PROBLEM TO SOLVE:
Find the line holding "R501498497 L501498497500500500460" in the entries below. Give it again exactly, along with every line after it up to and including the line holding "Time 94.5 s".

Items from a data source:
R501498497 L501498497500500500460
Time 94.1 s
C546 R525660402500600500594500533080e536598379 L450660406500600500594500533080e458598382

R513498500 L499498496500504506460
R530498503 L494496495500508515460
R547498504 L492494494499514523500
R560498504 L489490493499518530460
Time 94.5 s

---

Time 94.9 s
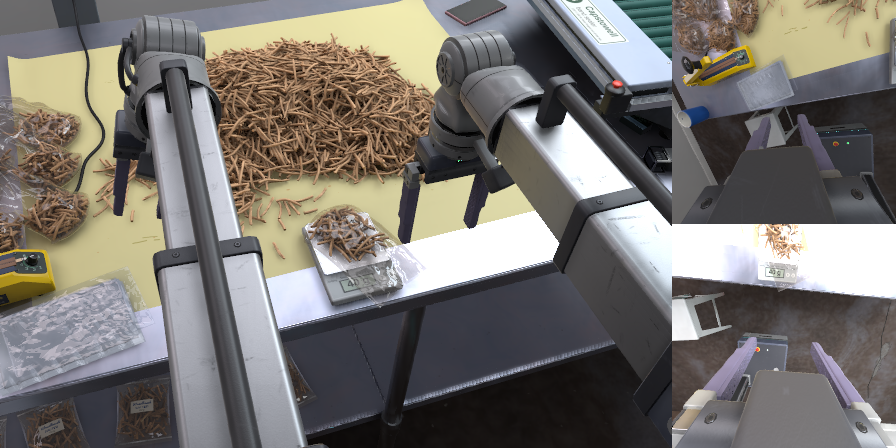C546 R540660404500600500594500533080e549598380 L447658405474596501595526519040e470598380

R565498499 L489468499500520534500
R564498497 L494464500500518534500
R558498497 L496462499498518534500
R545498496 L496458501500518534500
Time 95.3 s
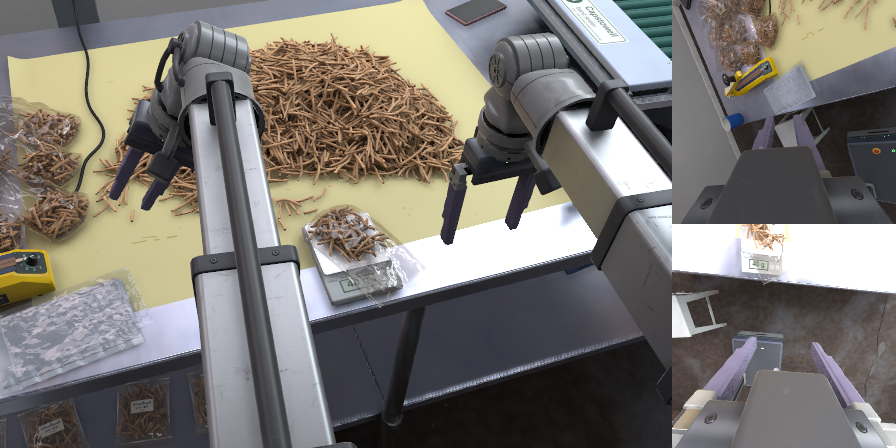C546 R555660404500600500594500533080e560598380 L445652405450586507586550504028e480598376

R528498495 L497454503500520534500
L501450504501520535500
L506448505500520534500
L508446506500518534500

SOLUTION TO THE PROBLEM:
R501498497 L501498497500500500460
Time 94.1 s
C546 R525660402500600500594500533080e536598379 L450660406500600500594500533080e458598382

R513498500 L499498496500504506460
R530498503 L494496495500508515460
R547498504 L492494494499514523500
R560498504 L489490493499518530460
Time 94.5 s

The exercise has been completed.